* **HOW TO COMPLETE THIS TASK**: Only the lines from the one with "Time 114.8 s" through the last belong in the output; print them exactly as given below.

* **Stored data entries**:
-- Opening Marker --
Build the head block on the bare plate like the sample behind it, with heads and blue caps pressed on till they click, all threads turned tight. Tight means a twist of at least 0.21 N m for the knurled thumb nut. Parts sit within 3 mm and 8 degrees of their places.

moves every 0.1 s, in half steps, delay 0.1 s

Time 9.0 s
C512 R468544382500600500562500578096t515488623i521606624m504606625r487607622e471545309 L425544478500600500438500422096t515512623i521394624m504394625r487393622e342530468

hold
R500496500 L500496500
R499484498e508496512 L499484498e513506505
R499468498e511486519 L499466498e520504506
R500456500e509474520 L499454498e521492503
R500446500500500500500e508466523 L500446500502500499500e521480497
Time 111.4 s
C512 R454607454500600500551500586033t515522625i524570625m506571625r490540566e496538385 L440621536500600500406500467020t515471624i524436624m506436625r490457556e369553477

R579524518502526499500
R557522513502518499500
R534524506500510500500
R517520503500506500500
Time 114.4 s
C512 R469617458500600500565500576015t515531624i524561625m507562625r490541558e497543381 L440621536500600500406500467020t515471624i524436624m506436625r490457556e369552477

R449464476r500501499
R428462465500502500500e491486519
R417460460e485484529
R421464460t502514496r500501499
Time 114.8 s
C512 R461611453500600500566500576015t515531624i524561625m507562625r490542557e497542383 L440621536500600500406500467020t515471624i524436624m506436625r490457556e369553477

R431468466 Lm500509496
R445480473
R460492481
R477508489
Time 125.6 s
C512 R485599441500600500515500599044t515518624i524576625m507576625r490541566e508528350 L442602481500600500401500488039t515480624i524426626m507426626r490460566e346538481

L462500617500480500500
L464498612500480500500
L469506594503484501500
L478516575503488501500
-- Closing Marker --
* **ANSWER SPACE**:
Time 114.8 s
C512 R461611453500600500566500576015t515531624i524561625m507562625r490542557e497542383 L440621536500600500406500467020t515471624i524436624m506436625r490457556e369553477

R431468466 Lm500509496
R445480473
R460492481
R477508489
Time 125.6 s
C512 R485599441500600500515500599044t515518624i524576625m507576625r490541566e508528350 L442602481500600500401500488039t515480624i524426626m507426626r490460566e346538481

L462500617500480500500
L464498612500480500500
L469506594503484501500
L478516575503488501500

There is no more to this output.